Prévenir les risques d’erreur en paie

Marie-Laure FUNKMarie-Laure FUNK
Consultante en paie
Intervenante EFE sur les formations « Pratique de la paie – Niveau 1 » du 19 au 21 mai 2014 et « Pratique de la paie – Niveau 2 » du 18 au 20 juin 2014 à Lyon

Rédaction Analyses Experts : Selon l’ACOSS, pour 2012, les redressements URSSAF s’élèvent à 1 243 millions d’Euros dont 181 millions soit environ 15 % sont restitués aux cotisants. Qu’est ce que cela vous évoque ?

Marie-Laure Funk : C’est une réalité. Certaines entreprises côtisent trop. Et les chiffres communiqués ne concernent que les entreprises contrôlées, autant dire que d’autres entreprises touchées l’ignorent et s’amputent ainsi d’une part de leur trésorerie. Les hausses ou baisses de taux de cotisations sont généralement bien répercutées, ce qui n’est pas le cas pour d’autres mécanismes comme par exemple le lissage des effets de seuil des effectifs ou encore les exonérations liées aux contrats aidés. Il est donc indispensable de mettre en place une veille sociale, si besoin est de se former, et de rencontrer ses pairs pour échanger.

Rédaction Analyses Experts : Une paie sur quatre serait fausse. Les logiciels de paie existent pourtant, comment est-ce possible alors ?

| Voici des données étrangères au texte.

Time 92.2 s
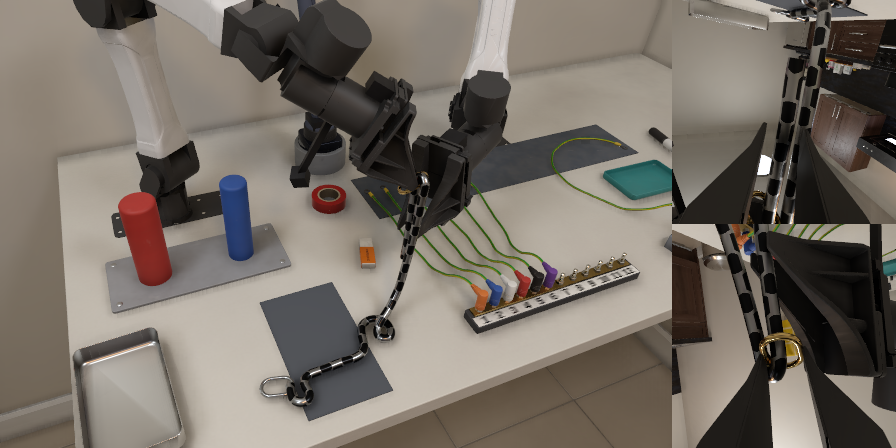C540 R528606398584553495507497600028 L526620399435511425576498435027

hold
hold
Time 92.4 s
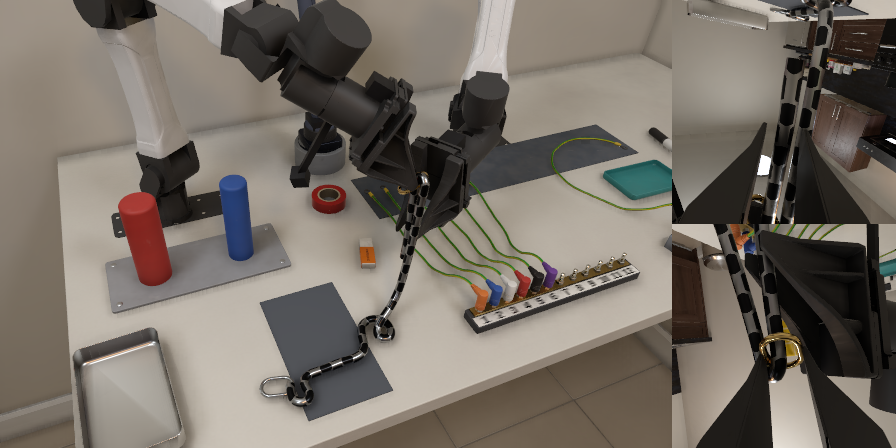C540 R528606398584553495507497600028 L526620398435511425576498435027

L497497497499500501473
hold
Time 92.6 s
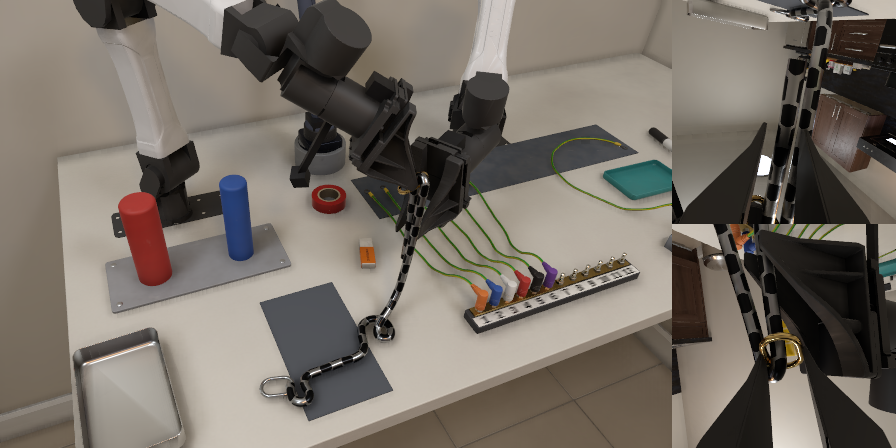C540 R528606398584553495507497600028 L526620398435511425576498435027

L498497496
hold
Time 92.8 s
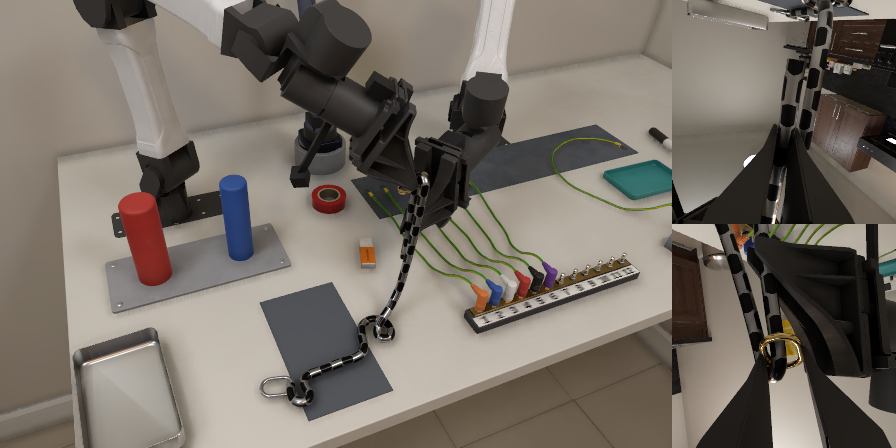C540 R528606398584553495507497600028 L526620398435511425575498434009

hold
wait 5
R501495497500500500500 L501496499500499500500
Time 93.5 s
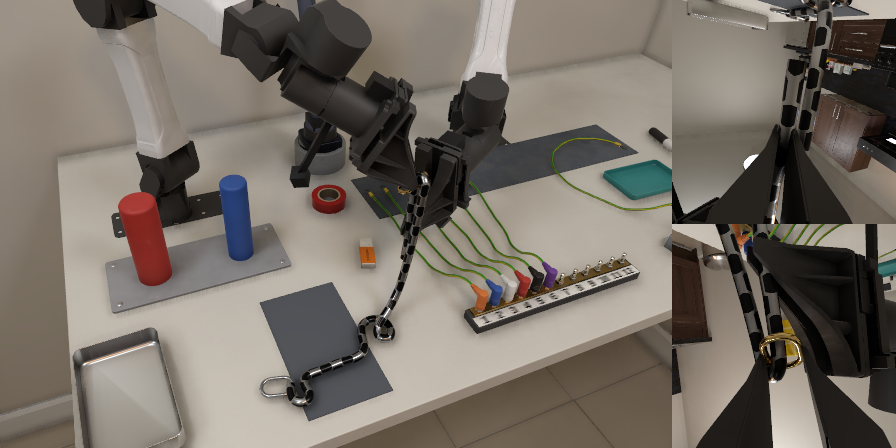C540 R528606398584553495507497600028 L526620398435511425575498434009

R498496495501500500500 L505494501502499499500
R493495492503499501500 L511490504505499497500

Marie-Laure Funk : Les logiciels de paie sont certes performants mais ne remplacent pas et ne remplaceront jamais le travail de contrôle de la paie. Contrairement à ce que croient beaucoup de personnes, il ne suffit pas d’appuyer sur un bouton pour que la paie soit réalisée et juste. Ce n’est pas qu’un travail de saisie de la personne en charge de la paie, loin de là ! Le métier si particulier qu’est celui de gestionnaire de paie est mésestimé et nécessite de multiples compétences. Il faut à la fois être à l’aise avec les mots pour décrypter les conventions collectives, les accords d’entreprises, etc.… et savoir réaliser des calculs complexes comme c’est le cas pour les soldes de tout compte ou la réduction Fillon. Pas surprenant qu’il y ait une pénurie de profils dans ce domaine depuis plusieurs années.

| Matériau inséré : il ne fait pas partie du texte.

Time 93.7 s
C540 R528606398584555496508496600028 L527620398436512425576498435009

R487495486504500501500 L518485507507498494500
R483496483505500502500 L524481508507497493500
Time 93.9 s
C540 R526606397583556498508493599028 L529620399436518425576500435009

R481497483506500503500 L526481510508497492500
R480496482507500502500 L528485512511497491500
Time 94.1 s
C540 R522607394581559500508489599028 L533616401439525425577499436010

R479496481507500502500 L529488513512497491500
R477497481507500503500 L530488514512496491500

Rédaction Analyses Experts : Quelles peuvent être les conséquences d’une paie erronée ?

Marie-Laure Funk : Les risques sont nombreux et un dérapage peut être lourd de conséquences. En cas de litige avec un salarié par exemple, ce n’est plus l’URSSAF mais les prud’hommes qui peuvent entrer en scène. Dans un cas extrême mais bien réel, un mauvais coefficient sur le bulletin a entrainé la fermeture de la société, une TPE.

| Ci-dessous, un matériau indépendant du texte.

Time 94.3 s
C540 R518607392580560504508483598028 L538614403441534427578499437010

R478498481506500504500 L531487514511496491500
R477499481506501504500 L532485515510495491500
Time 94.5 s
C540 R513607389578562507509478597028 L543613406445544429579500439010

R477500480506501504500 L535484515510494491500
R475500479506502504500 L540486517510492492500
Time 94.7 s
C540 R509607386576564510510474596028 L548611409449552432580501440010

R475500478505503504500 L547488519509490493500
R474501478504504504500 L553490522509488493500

 Une paie erronée est une paie qui fausse l’analyse pour l’ensemble des acteurs de la chaîne :

• tout d’abord le salarié, qui suspecte à tort ou à raison des erreurs en sa défaveur. Une perte de confiance qui s’en ressentira presque à coup sûr.

• l’employeur, qui veut maîtriser ses frais de personnel, et ne régler que ce qui est dû aux salariés et aux organismes sociaux ;

• le DRH, responsable et garant du volet social de l’entreprise;

• le gestionnaire de paie, qui aura besoin de suivre à chaque période les cumuls d’assiettes en jonglant avec le brut social et le brut fiscal, en ayant pour objectif final la déclaration annuelle ;

• le service comptable pour les provisions comptables et fiscales des congés payés et autres taxes parafiscales

• le contrôleur de gestion pour ses indicateurs sociaux tel que le coût direct de l’absentéisme par catégorie d’absences;

• le délégué du personnel pour l’application du droit et de la convention collective;

• l’inspecteur du travail, qui traquera les erreurs ;

• les Urssaf et les caisses de retraite et de prévoyance, qui, en fin d’année, contrôleront l’exactitude des taux et des assiettes, et la cohérence entre les déclarations récapitulatives annuelles et les acomptes mensuels ou trimestriels ;

• et enfin, l’informaticien en cas de logiciel dit « maison » contraint de créer, modifier des lignes de programme pour calculer certaines primes d’ancienneté, l’allègement Fillon, la CSG… et de paramétrer les éditions des bulletins et annexes remis au salarié et la souche conservée par l’entreprise.

On voit bien que les entreprises doivent se réapproprier la technicité de leur paie, de la collecte des éléments variables aux déclarations annuelles de charges. Elles doivent être capables de la contrôler même si elles ont choisi de l’externaliser. Maîtriser la paie s’apparente à une maîtrise d’un risque important et donc permet d’œuvrer pour la pérennisation de l’entreprise.